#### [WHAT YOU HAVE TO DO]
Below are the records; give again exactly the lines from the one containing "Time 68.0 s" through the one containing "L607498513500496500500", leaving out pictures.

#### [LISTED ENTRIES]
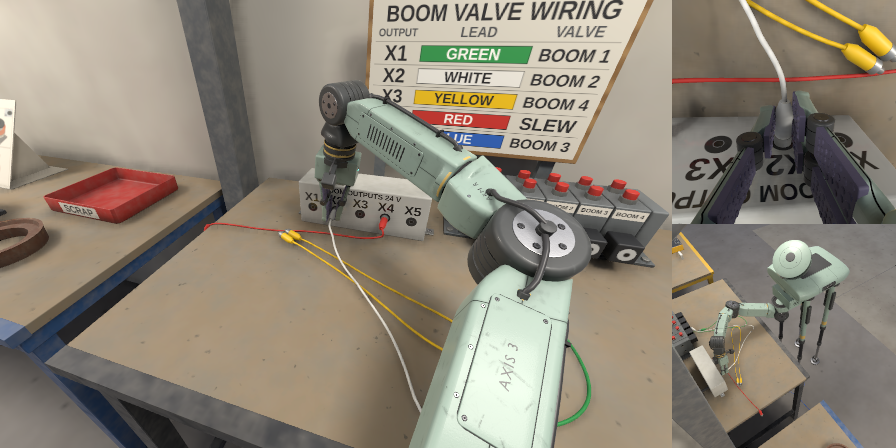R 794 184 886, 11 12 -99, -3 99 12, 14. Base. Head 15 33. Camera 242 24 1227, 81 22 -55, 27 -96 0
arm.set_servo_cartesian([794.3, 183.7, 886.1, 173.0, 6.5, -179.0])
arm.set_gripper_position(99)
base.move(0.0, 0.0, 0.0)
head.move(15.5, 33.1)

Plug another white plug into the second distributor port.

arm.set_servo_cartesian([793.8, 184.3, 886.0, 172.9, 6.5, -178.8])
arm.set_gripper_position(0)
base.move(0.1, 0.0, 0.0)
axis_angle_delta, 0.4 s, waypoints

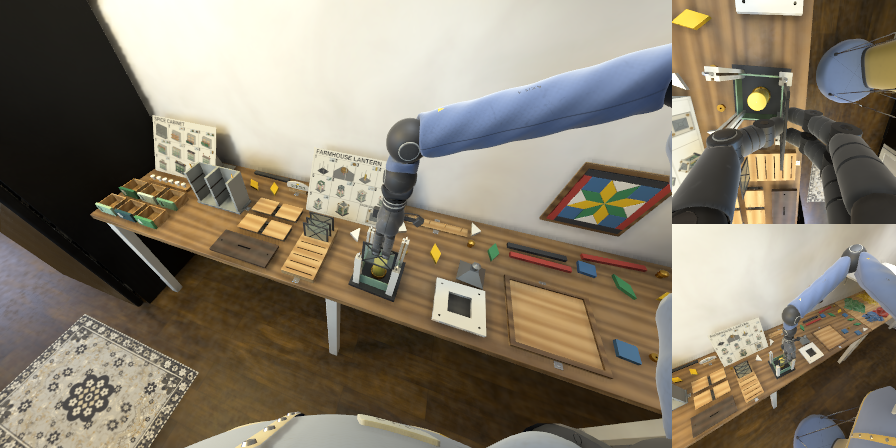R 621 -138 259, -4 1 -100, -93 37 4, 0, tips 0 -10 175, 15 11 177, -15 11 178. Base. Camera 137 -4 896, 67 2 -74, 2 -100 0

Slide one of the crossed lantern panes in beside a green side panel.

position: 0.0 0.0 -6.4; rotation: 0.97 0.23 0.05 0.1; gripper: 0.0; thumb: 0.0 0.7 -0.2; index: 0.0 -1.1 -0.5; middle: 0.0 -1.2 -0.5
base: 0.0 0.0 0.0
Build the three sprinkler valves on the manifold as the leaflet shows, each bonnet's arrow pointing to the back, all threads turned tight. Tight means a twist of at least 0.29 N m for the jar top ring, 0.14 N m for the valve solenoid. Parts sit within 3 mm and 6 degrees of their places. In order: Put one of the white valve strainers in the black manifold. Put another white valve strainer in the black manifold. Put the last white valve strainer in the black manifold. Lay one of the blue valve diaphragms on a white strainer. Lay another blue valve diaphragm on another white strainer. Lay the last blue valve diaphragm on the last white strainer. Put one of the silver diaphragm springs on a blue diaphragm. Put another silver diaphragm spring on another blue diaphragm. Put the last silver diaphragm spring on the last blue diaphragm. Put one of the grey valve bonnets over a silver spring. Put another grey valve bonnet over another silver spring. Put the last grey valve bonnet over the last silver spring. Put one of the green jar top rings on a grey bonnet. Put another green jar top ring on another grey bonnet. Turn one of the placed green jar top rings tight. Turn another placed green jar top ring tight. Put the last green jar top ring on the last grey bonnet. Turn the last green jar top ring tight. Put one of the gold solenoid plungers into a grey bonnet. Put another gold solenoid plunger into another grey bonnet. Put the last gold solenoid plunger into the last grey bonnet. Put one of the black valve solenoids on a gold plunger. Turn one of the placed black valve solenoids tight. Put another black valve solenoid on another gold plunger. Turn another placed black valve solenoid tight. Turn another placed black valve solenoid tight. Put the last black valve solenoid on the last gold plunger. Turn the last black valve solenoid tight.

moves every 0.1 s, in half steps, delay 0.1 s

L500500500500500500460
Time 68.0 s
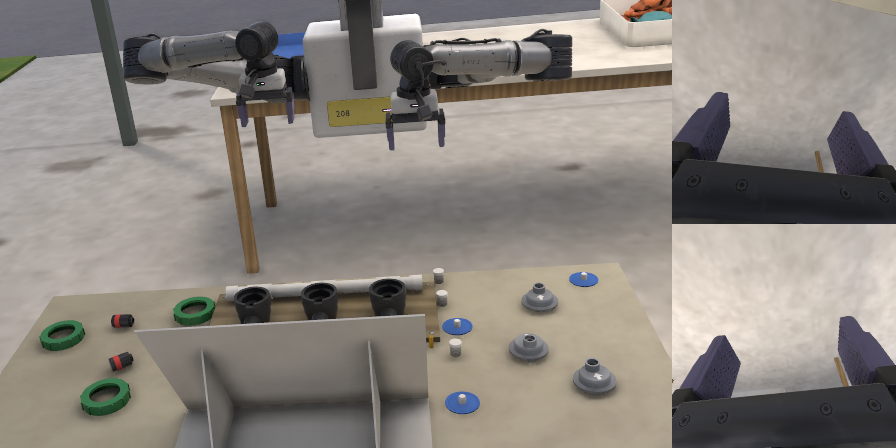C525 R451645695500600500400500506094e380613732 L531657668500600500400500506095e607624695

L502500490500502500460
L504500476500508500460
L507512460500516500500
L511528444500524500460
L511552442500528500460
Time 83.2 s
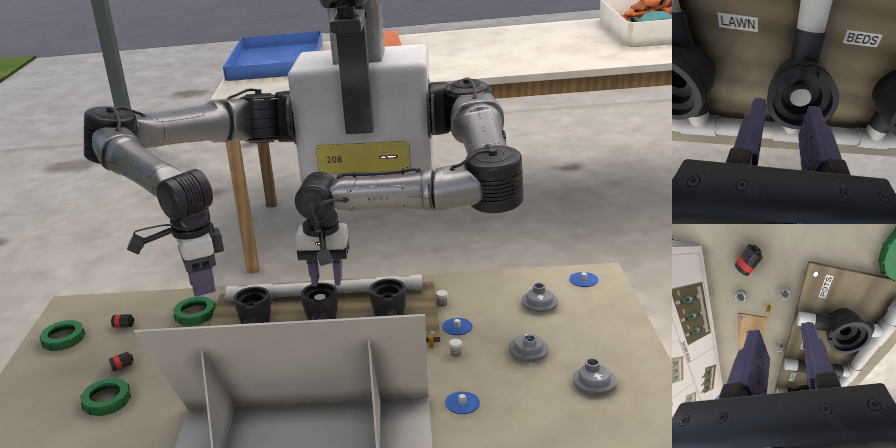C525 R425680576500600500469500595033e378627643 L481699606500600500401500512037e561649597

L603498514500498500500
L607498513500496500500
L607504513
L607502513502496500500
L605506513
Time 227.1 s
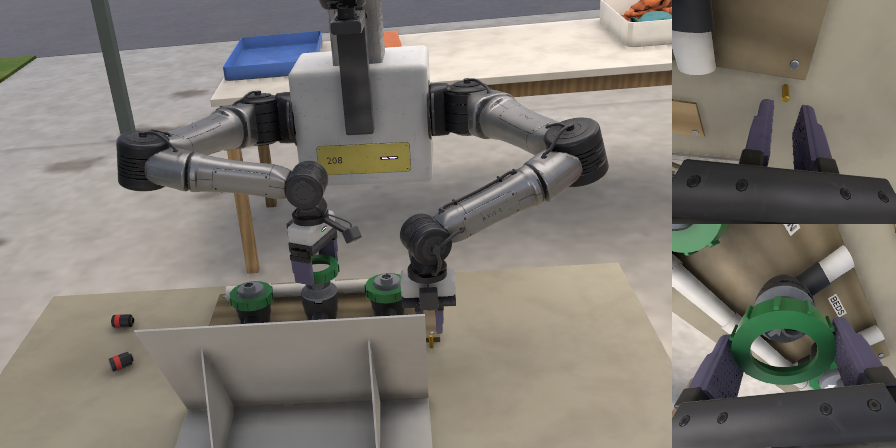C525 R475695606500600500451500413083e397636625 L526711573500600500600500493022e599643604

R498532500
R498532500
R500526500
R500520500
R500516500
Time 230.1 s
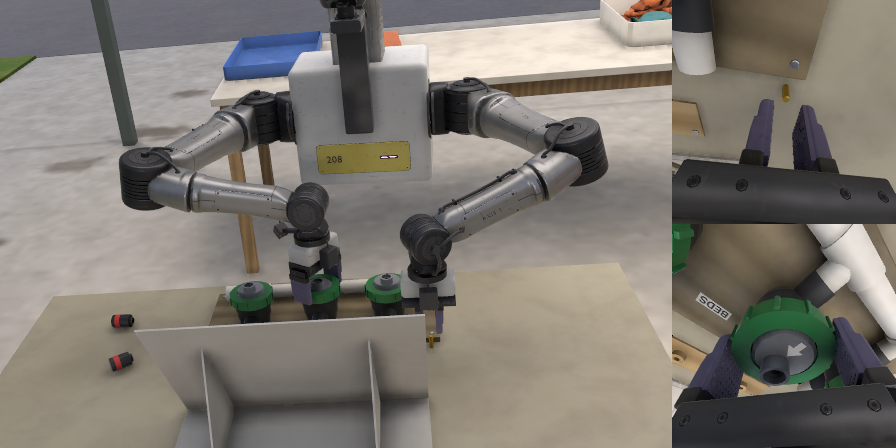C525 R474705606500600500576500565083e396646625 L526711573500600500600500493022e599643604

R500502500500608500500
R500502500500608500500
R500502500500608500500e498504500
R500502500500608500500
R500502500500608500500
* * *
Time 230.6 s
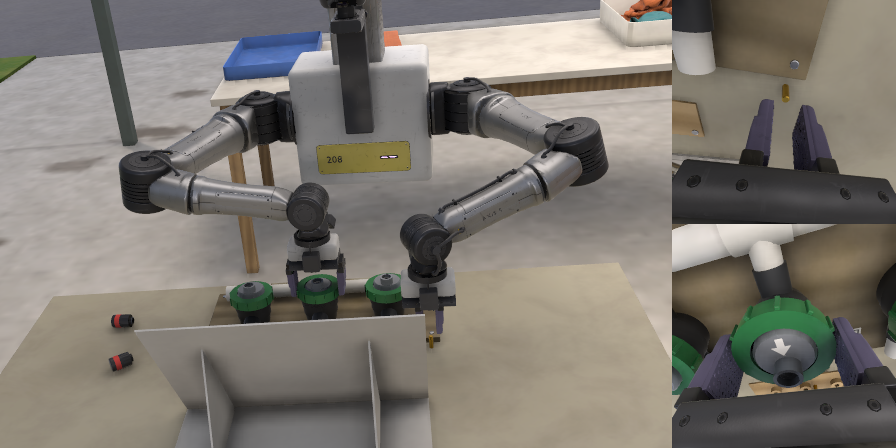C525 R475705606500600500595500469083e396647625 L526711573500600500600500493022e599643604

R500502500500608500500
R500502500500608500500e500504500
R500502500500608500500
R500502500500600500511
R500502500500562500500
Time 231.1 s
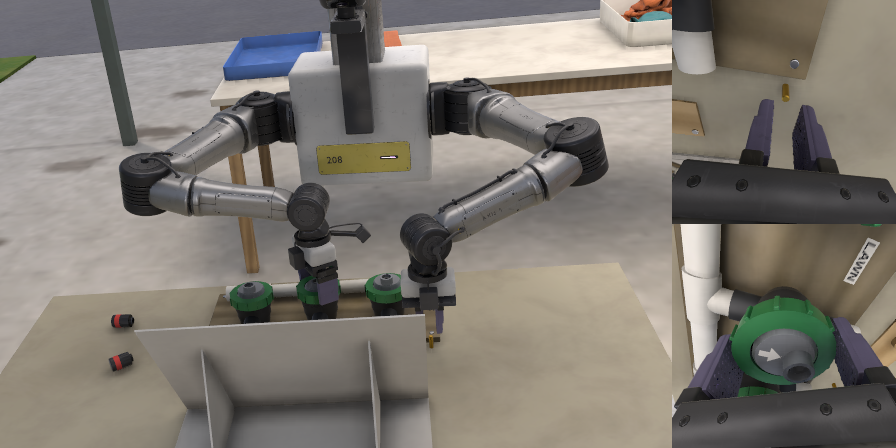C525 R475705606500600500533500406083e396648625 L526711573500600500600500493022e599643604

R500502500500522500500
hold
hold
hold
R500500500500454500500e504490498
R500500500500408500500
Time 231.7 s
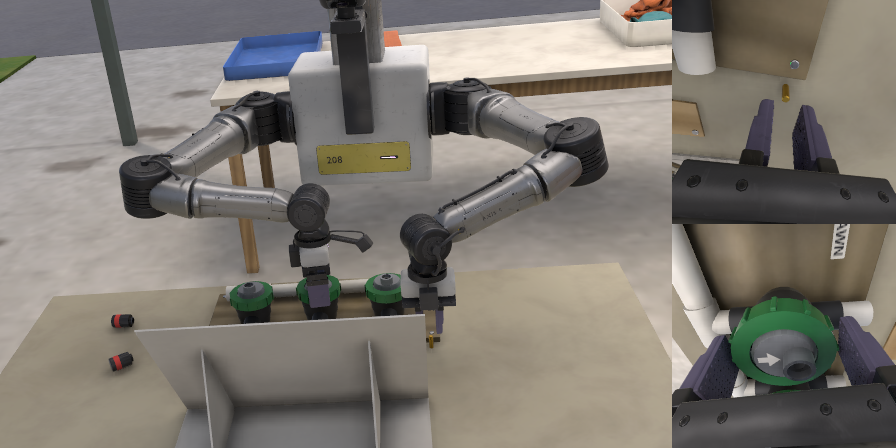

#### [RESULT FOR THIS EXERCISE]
Time 68.0 s
C525 R451645695500600500400500506094e380613732 L531657668500600500400500506095e607624695

L502500490500502500460
L504500476500508500460
L507512460500516500500
L511528444500524500460
L511552442500528500460
Time 83.2 s
C525 R425680576500600500469500595033e378627643 L481699606500600500401500512037e561649597

L603498514500498500500
L607498513500496500500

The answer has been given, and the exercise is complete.